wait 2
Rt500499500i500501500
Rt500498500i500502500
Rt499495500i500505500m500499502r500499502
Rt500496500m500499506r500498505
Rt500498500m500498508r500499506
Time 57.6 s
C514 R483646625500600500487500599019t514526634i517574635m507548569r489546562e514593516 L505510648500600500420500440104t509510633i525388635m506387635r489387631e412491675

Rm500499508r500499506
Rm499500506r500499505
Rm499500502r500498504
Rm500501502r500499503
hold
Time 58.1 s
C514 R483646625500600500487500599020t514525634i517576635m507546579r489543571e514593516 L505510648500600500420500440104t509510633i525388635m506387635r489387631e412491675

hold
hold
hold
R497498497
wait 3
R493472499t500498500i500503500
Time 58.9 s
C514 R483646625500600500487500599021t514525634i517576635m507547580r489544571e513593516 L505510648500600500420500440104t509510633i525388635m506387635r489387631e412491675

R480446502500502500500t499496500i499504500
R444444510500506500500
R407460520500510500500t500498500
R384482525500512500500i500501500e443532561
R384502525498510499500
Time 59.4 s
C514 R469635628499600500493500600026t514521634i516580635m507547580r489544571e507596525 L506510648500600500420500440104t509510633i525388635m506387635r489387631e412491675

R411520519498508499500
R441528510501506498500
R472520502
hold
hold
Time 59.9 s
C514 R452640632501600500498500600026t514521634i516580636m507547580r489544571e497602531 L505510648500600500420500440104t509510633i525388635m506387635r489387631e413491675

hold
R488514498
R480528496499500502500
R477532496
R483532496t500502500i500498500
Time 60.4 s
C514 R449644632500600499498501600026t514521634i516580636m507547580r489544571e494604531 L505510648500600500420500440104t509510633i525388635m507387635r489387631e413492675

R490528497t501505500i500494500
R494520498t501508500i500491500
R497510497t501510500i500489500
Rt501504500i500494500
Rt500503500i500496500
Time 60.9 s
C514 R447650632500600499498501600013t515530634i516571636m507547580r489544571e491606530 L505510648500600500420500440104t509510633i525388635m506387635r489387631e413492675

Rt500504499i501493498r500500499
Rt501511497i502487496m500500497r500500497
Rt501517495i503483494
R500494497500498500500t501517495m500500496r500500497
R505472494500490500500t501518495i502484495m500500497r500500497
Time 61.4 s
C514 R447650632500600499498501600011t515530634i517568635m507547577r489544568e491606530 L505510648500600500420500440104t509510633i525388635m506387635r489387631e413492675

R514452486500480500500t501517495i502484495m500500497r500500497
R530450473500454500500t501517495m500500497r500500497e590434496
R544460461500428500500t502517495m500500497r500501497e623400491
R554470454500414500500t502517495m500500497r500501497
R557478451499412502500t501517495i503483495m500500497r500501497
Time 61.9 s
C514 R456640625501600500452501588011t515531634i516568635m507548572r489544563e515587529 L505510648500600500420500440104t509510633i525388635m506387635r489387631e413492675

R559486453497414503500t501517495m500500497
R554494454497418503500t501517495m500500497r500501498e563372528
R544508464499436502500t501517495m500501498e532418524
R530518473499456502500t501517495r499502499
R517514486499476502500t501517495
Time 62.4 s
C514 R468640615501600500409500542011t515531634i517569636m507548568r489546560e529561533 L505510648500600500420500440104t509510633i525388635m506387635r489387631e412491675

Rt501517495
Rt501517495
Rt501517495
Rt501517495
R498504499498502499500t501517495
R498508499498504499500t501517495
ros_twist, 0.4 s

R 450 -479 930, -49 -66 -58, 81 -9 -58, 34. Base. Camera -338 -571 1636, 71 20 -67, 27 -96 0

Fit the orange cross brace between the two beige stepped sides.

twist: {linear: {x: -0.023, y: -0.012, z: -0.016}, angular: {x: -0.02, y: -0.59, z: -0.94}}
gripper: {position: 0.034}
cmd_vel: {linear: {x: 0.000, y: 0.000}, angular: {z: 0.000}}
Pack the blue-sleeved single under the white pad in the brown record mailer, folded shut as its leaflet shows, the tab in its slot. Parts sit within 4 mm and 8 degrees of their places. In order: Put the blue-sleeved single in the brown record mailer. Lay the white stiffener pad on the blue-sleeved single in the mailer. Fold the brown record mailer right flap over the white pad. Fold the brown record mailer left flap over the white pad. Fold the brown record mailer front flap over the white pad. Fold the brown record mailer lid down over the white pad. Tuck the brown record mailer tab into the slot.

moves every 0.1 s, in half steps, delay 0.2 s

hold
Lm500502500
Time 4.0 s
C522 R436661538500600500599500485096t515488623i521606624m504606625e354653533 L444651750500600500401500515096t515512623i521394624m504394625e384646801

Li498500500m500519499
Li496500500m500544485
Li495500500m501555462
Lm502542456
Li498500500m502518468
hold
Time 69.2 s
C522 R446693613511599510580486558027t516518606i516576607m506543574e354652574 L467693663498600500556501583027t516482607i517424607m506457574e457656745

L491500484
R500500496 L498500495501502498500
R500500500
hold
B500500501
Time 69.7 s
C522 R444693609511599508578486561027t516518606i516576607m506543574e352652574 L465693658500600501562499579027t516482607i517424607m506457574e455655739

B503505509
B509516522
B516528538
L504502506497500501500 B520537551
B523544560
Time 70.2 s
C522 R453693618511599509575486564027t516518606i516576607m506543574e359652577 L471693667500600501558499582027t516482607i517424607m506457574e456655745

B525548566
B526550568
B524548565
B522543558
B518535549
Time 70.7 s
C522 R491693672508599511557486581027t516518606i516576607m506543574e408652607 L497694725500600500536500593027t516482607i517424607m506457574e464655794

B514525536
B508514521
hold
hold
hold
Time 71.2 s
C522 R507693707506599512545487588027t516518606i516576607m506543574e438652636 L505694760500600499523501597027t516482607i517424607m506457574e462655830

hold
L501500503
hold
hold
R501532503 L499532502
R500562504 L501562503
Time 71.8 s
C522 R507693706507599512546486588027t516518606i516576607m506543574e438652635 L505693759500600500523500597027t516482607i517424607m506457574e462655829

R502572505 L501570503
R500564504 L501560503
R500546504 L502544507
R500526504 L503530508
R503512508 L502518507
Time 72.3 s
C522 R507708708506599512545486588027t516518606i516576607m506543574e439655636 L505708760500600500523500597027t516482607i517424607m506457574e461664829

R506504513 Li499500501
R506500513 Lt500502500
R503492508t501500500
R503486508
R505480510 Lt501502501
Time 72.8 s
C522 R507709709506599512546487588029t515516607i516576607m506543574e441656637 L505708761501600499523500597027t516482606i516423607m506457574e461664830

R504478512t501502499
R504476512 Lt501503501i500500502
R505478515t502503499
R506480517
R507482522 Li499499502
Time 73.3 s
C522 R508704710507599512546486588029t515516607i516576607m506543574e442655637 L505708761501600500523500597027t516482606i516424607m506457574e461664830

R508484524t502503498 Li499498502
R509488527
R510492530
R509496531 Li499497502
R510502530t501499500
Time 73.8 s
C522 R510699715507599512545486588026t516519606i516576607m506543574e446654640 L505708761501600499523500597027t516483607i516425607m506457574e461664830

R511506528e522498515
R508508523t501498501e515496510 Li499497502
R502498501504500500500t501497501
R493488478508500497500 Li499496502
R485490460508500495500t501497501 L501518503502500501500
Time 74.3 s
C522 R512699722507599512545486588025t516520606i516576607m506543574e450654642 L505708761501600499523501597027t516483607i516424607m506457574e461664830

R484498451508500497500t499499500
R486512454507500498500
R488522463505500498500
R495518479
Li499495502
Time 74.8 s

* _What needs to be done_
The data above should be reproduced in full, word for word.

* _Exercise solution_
wait 2
Rt500499500i500501500
Rt500498500i500502500
Rt499495500i500505500m500499502r500499502
Rt500496500m500499506r500498505
Rt500498500m500498508r500499506
Time 57.6 s
C514 R483646625500600500487500599019t514526634i517574635m507548569r489546562e514593516 L505510648500600500420500440104t509510633i525388635m506387635r489387631e412491675

Rm500499508r500499506
Rm499500506r500499505
Rm499500502r500498504
Rm500501502r500499503
hold
Time 58.1 s
C514 R483646625500600500487500599020t514525634i517576635m507546579r489543571e514593516 L505510648500600500420500440104t509510633i525388635m506387635r489387631e412491675

hold
hold
hold
R497498497
wait 3
R493472499t500498500i500503500
Time 58.9 s
C514 R483646625500600500487500599021t514525634i517576635m507547580r489544571e513593516 L505510648500600500420500440104t509510633i525388635m506387635r489387631e412491675

R480446502500502500500t499496500i499504500
R444444510500506500500
R407460520500510500500t500498500
R384482525500512500500i500501500e443532561
R384502525498510499500
Time 59.4 s
C514 R469635628499600500493500600026t514521634i516580635m507547580r489544571e507596525 L506510648500600500420500440104t509510633i525388635m506387635r489387631e412491675

R411520519498508499500
R441528510501506498500
R472520502
hold
hold
Time 59.9 s
C514 R452640632501600500498500600026t514521634i516580636m507547580r489544571e497602531 L505510648500600500420500440104t509510633i525388635m506387635r489387631e413491675

hold
R488514498
R480528496499500502500
R477532496
R483532496t500502500i500498500
Time 60.4 s
C514 R449644632500600499498501600026t514521634i516580636m507547580r489544571e494604531 L505510648500600500420500440104t509510633i525388635m507387635r489387631e413492675

R490528497t501505500i500494500
R494520498t501508500i500491500
R497510497t501510500i500489500
Rt501504500i500494500
Rt500503500i500496500
Time 60.9 s
C514 R447650632500600499498501600013t515530634i516571636m507547580r489544571e491606530 L505510648500600500420500440104t509510633i525388635m506387635r489387631e413492675

Rt500504499i501493498r500500499
Rt501511497i502487496m500500497r500500497
Rt501517495i503483494
R500494497500498500500t501517495m500500496r500500497
R505472494500490500500t501518495i502484495m500500497r500500497
Time 61.4 s
C514 R447650632500600499498501600011t515530634i517568635m507547577r489544568e491606530 L505510648500600500420500440104t509510633i525388635m506387635r489387631e413492675

R514452486500480500500t501517495i502484495m500500497r500500497
R530450473500454500500t501517495m500500497r500500497e590434496
R544460461500428500500t502517495m500500497r500501497e623400491
R554470454500414500500t502517495m500500497r500501497
R557478451499412502500t501517495i503483495m500500497r500501497
Time 61.9 s
C514 R456640625501600500452501588011t515531634i516568635m507548572r489544563e515587529 L505510648500600500420500440104t509510633i525388635m506387635r489387631e413492675

R559486453497414503500t501517495m500500497
R554494454497418503500t501517495m500500497r500501498e563372528
R544508464499436502500t501517495m500501498e532418524
R530518473499456502500t501517495r499502499
R517514486499476502500t501517495
Time 62.4 s
C514 R468640615501600500409500542011t515531634i517569636m507548568r489546560e529561533 L505510648500600500420500440104t509510633i525388635m506387635r489387631e412491675

Rt501517495
Rt501517495
Rt501517495
Rt501517495
R498504499498502499500t501517495
R498508499498504499500t501517495
ros_twist, 0.4 s

R 450 -479 930, -49 -66 -58, 81 -9 -58, 34. Base. Camera -338 -571 1636, 71 20 -67, 27 -96 0

Fit the orange cross brace between the two beige stepped sides.

twist: {linear: {x: -0.023, y: -0.012, z: -0.016}, angular: {x: -0.02, y: -0.59, z: -0.94}}
gripper: {position: 0.034}
cmd_vel: {linear: {x: 0.000, y: 0.000}, angular: {z: 0.000}}
Pack the blue-sleeved single under the white pad in the brown record mailer, folded shut as its leaflet shows, the tab in its slot. Parts sit within 4 mm and 8 degrees of their places. In order: Put the blue-sleeved single in the brown record mailer. Lay the white stiffener pad on the blue-sleeved single in the mailer. Fold the brown record mailer right flap over the white pad. Fold the brown record mailer left flap over the white pad. Fold the brown record mailer front flap over the white pad. Fold the brown record mailer lid down over the white pad. Tuck the brown record mailer tab into the slot.

moves every 0.1 s, in half steps, delay 0.2 s

hold
Lm500502500
Time 4.0 s
C522 R436661538500600500599500485096t515488623i521606624m504606625e354653533 L444651750500600500401500515096t515512623i521394624m504394625e384646801

Li498500500m500519499
Li496500500m500544485
Li495500500m501555462
Lm502542456
Li498500500m502518468
hold
Time 69.2 s
C522 R446693613511599510580486558027t516518606i516576607m506543574e354652574 L467693663498600500556501583027t516482607i517424607m506457574e457656745

L491500484
R500500496 L498500495501502498500
R500500500
hold
B500500501
Time 69.7 s
C522 R444693609511599508578486561027t516518606i516576607m506543574e352652574 L465693658500600501562499579027t516482607i517424607m506457574e455655739

B503505509
B509516522
B516528538
L504502506497500501500 B520537551
B523544560
Time 70.2 s
C522 R453693618511599509575486564027t516518606i516576607m506543574e359652577 L471693667500600501558499582027t516482607i517424607m506457574e456655745

B525548566
B526550568
B524548565
B522543558
B518535549
Time 70.7 s
C522 R491693672508599511557486581027t516518606i516576607m506543574e408652607 L497694725500600500536500593027t516482607i517424607m506457574e464655794

B514525536
B508514521
hold
hold
hold
Time 71.2 s
C522 R507693707506599512545487588027t516518606i516576607m506543574e438652636 L505694760500600499523501597027t516482607i517424607m506457574e462655830

hold
L501500503
hold
hold
R501532503 L499532502
R500562504 L501562503
Time 71.8 s
C522 R507693706507599512546486588027t516518606i516576607m506543574e438652635 L505693759500600500523500597027t516482607i517424607m506457574e462655829

R502572505 L501570503
R500564504 L501560503
R500546504 L502544507
R500526504 L503530508
R503512508 L502518507
Time 72.3 s
C522 R507708708506599512545486588027t516518606i516576607m506543574e439655636 L505708760500600500523500597027t516482607i517424607m506457574e461664829

R506504513 Li499500501
R506500513 Lt500502500
R503492508t501500500
R503486508
R505480510 Lt501502501
Time 72.8 s
C522 R507709709506599512546487588029t515516607i516576607m506543574e441656637 L505708761501600499523500597027t516482606i516423607m506457574e461664830

R504478512t501502499
R504476512 Lt501503501i500500502
R505478515t502503499
R506480517
R507482522 Li499499502
Time 73.3 s
C522 R508704710507599512546486588029t515516607i516576607m506543574e442655637 L505708761501600500523500597027t516482606i516424607m506457574e461664830

R508484524t502503498 Li499498502
R509488527
R510492530
R509496531 Li499497502
R510502530t501499500
Time 73.8 s
C522 R510699715507599512545486588026t516519606i516576607m506543574e446654640 L505708761501600499523500597027t516483607i516425607m506457574e461664830

R511506528e522498515
R508508523t501498501e515496510 Li499497502
R502498501504500500500t501497501
R493488478508500497500 Li499496502
R485490460508500495500t501497501 L501518503502500501500
Time 74.3 s
C522 R512699722507599512545486588025t516520606i516576607m506543574e450654642 L505708761501600499523501597027t516483607i516424607m506457574e461664830

R484498451508500497500t499499500
R486512454507500498500
R488522463505500498500
R495518479
Li499495502
Time 74.8 s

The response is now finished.